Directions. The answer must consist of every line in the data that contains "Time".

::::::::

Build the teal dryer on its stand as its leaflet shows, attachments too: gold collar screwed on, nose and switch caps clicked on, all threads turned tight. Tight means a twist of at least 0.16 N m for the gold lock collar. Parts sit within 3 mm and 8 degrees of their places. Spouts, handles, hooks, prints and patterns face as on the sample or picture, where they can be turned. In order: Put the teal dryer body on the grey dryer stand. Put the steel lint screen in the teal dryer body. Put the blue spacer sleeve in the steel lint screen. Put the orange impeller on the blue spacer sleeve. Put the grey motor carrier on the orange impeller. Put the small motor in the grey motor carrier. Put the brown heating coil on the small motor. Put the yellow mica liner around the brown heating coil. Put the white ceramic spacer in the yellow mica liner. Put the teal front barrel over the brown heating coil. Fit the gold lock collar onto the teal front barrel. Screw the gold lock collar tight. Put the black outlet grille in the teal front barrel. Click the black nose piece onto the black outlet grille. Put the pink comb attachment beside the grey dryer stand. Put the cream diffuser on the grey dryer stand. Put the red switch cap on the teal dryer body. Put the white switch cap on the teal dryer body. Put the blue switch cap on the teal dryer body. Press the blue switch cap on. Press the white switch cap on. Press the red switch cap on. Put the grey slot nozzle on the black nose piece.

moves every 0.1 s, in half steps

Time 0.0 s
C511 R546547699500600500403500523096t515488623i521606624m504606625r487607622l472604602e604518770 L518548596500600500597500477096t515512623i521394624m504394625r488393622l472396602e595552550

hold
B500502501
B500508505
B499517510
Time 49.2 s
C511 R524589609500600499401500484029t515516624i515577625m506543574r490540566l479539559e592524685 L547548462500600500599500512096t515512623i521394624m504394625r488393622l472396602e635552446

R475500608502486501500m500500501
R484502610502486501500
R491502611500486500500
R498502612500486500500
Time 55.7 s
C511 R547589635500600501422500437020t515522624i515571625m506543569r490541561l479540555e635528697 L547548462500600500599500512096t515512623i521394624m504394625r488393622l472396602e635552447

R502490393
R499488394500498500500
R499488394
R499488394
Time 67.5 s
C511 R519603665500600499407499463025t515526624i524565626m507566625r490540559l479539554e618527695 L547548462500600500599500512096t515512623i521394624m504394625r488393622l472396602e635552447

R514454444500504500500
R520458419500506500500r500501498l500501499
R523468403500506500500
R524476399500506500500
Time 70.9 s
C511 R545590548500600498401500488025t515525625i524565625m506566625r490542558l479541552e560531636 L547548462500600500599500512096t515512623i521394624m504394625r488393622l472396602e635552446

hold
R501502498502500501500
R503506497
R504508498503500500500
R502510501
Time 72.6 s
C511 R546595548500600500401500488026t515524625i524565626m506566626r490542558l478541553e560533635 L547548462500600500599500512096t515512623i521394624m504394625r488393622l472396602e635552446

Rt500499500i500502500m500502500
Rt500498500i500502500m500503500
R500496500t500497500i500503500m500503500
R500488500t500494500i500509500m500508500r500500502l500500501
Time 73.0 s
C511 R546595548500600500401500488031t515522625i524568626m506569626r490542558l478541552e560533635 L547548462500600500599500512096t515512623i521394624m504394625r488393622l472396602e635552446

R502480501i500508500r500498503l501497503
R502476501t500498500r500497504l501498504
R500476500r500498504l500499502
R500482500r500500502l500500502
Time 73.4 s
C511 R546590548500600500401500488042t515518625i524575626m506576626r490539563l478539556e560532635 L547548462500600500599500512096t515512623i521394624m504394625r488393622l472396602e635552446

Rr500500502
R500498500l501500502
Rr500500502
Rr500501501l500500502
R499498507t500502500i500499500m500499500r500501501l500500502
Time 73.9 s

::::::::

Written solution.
Time 0.0 s
Time 49.2 s
Time 55.7 s
Time 67.5 s
Time 70.9 s
Time 72.6 s
Time 73.0 s
Time 73.4 s
Time 73.9 s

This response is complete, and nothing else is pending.